In Kruskal's, we adding vertices into disjoint sets and creating unions of these sets if we added an edge which has both vertices in different sets as far as I'm concerned. That's how we determining loops - if two vertices are already in one set, we don't add this edge.
How do we check whether a vertex is in the set? In my opinion, it is in O(n) so Kruskal would be at least in O(n^2) + sorting time of edges O(nlogn).
For example here SO Answer, which is my problem too, they say that it is possible to run Kruskal in O(V+E) when you have just two types of edges. I get it, but I don't get the thing with disjoint sets, I think that it creates worse complexity.
Answer
You can check whether a vertex is in a set by checking the disjoint-set container.
Disjoint sets have, at most, O(α(n)) time complexity for any operation. Here α is the inverse Ackerman function, which is less than 5 for any input you, or anyone else, will ever use.

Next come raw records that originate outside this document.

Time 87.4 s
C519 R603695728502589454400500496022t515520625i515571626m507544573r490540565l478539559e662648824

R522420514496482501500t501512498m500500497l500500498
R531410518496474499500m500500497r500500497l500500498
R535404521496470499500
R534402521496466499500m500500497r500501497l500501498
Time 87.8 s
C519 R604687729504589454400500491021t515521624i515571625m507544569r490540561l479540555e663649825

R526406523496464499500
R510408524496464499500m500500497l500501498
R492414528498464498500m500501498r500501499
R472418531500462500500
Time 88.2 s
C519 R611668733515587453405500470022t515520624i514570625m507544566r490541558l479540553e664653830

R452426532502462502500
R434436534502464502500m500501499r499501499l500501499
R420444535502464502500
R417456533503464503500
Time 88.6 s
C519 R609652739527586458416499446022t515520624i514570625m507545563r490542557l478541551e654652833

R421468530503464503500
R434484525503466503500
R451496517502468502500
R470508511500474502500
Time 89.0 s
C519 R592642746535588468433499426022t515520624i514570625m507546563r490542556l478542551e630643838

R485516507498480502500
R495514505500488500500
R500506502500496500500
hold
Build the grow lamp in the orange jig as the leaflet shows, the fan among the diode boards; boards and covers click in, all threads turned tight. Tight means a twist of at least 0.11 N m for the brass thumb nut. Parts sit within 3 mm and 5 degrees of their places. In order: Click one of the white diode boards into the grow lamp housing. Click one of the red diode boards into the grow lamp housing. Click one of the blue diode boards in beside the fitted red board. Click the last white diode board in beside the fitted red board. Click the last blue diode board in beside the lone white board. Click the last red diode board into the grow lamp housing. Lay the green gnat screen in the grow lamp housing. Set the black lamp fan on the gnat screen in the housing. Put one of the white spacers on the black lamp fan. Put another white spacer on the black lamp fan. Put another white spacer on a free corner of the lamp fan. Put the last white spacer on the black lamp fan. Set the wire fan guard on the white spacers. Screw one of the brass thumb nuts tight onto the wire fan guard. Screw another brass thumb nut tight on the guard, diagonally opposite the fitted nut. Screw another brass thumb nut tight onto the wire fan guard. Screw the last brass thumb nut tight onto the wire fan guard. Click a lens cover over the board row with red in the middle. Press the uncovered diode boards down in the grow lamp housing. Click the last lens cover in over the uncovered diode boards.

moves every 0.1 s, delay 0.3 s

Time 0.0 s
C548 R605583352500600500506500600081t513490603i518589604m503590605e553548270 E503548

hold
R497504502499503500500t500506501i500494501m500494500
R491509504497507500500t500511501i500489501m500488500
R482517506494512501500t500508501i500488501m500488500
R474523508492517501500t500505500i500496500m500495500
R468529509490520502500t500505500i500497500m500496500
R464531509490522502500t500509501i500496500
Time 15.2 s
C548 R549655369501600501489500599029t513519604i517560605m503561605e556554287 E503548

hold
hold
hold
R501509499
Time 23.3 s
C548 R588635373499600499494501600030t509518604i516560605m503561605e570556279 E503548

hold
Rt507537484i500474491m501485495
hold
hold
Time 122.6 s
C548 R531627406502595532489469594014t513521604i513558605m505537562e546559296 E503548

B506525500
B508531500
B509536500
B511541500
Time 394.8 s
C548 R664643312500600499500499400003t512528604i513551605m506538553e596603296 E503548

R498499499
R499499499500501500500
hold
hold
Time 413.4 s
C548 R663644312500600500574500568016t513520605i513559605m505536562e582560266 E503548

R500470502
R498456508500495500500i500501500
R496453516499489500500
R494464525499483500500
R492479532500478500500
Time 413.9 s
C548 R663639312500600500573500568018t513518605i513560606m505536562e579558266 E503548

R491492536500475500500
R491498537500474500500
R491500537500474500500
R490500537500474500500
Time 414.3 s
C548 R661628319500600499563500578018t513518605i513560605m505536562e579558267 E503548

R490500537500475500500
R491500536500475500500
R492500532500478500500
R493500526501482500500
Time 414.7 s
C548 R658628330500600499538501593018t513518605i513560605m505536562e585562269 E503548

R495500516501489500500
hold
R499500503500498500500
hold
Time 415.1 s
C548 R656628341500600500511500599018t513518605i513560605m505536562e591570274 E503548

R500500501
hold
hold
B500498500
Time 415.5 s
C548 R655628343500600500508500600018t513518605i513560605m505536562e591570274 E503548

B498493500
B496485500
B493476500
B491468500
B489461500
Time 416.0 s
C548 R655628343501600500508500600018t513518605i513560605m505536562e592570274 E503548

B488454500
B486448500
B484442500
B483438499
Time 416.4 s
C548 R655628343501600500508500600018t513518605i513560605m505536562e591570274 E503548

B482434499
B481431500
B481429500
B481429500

A disjoint set is like a forest of tree structures. The root of the tree uniquely identifies a set. Disjoint sets achieve their black magic by ensuring that when two sets are joined, they are always joined so as to make the shortest possible path to the root. Additionally, whenever a set membership check is performed on a set, it collapses every node on the path to the root such that those nodes can now have their membership checked in O(1) time.
The upshot is that Kruskal's algorithm ends up spending O(α(n)) time on each operation with the set, which is, practically speaking, the same as spending no time on it.